India puts WhatsApp's impending payments service on ice due to data localisation fracas

Both the security breach by Pegasus malware and WhatsApp's reluctance to adhere to India's data localisation norms have caused it to sit on the sidelines of one of the hottest digital payments markets in the world.

WhatsApp

What an irony it would be if a government of a large democracy initiated an illegal hack into the private and encrypted WhatsApp messages of those it deemed a threat to the nation and then used that same hack as one of the reasons to ban the service from launching a lucrative new feature.

This, and more, is what seems to have unraveled in India and it all started when Indian academics and lawyers accused the government of Narendra Modi of hacking into their phones.

It kicked off a few weeks ago when Pegasus spyware, made by Israeli company NSO Group, was injected into the user's phone through a video call regardless of whether it was picked up or not. That pretty much sealed the fate of the recipient whose phone's contents -- messages, calls, passwords, contact lists, you name it -- was now commandeered by the attacker. Apparently some 1,400 numbers globally were targeted in a two-week period and 17 in India. NSO's technology is used almost exclusively by governments and intelligence agencies. 

In India, the targets were all the usual suspects that an authoritarian government would want to spy on: Activists, journalists, lawyers, and scholars. For instance, one of them was an assistant professor of political science at Delhi University, Saroj Giri, who studies the Maoist rebellion in India. Another was Seema Azad, a human rights lawyer and a frequent critic of Modi. 

The Indian government denied any role in the infiltration. Instead, it blamed Whatsapp for the attack.

"We have asked WhatsApp to explain the kind of breach and what it is doing to safeguard the privacy of millions of Indian citizens," said Ravi Shankar Prasad, India's electronics and information technology minister, in a tweet.

In the latest development, the Indian government has gone one step further and, via the Reserve Bank of India, issued an edict that has put the brakes on WhatsApp's greatly anticipated new payments service that was supposed to launch in December, and was being tested for over a year in the country.

Some of that may have to do with the security breach but the real reason seems to be the one thorny issue that has dogged non-Indian companies and put them at loggerheads with the Indian government: Data localisation.

See also: Indian government likely to cave in on data localisation stance after pressure from US

The Indian government has started acting aggressively to prevent customer-sensitive data from being stored abroad. In the case of WhatsApp, as the Times of India reports, it stores things like transaction IDs and reference numbers on its servers abroad for 90 days and when a customer raises an issue, a call log is shared by teams in the US and Hyderabad. Now, auditors contend that there is no payment data on these logs but the RBI says that many customer email messages do in fact contain sensitive account information and screen shots that can be easily appropriated.

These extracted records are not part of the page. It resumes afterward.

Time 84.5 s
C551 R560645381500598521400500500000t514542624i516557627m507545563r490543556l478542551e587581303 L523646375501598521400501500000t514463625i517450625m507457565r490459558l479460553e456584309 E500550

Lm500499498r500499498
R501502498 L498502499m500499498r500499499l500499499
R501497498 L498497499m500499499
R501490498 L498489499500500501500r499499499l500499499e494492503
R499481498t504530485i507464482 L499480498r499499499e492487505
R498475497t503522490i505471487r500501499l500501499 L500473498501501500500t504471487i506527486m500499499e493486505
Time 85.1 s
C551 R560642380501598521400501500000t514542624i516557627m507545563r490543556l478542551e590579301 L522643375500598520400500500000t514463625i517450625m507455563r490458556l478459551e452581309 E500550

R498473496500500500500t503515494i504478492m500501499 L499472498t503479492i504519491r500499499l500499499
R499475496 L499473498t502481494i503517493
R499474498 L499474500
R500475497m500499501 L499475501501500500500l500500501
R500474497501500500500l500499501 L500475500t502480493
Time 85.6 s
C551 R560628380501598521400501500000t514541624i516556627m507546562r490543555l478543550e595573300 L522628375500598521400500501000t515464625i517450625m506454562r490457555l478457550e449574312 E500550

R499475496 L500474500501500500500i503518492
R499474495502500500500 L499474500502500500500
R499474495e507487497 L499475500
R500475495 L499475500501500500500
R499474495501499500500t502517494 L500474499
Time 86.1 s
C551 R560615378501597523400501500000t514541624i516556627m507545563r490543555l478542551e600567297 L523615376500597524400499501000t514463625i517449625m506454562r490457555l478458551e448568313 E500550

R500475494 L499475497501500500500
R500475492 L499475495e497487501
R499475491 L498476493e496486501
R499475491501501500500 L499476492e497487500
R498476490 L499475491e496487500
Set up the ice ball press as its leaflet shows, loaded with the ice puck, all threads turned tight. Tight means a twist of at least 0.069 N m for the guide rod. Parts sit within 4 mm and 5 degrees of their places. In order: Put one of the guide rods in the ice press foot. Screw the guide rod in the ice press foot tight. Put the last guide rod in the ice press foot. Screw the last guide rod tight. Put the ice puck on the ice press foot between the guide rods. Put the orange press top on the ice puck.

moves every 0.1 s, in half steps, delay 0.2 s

Whether it is a case of protectionism or a judicious move, the fact is foreign companies are not going to like what's coming in three months. The Supreme Court of India has allowed the government to draw up legally-binding requirements that enforce data localisation. Companies such as WhatsApp are complaining bitterly about this, stating that they cannot do so while also ensuring their trademark end-to-end encryption. And, for now, WhatsApp is officially barred from launching a payments service in India.

This is disastrous news for the instant messaging company. We've seen how messaging app-driven payments have taken India's similarly populous neighbour China by storm. 

Popular messaging platform WeChat, for instance, made $5.5 billion this year and along the way has helped its owner Tencent touch $500 billion in market cap. So you can imagine the spigot of riches about to flow in India from payments. 

Moreover, WhatsApp has a ready-made, loyal, active user-base of 400 million Indian users -- the largest by a long shot in the country -- who are ostensibly ready to open their pocketbooks via the messaging service. As Facebook's growth slows, its messenger could be the goose that lays its golden egg.

The other reason why WhatsApp should be concerned about the RBI edict is because the payments space in India is sizzling. For a while, Warren Buffet-backed Paytm was ahead of the pack thanks to a first mover advantage, but Flipkart's Phone Pe and Google Pay have rapidly gained market share. All services have to go through the United Payments Interface -- an instant real-time payment system that meshes multiple bank accounts into a single app -- launched three years ago and has already logged over 800 million transactions in July. A hundred and forty three banks are also on this payment gateway. 

UPI transactions are already accounting for 40% of all payments versus 44% that are made by cards. Although the transaction values of UPI payments are much smaller, the sheer volume of this rapidly growing system means that being forced to wait on the sidelines will be the unkindest cut of all.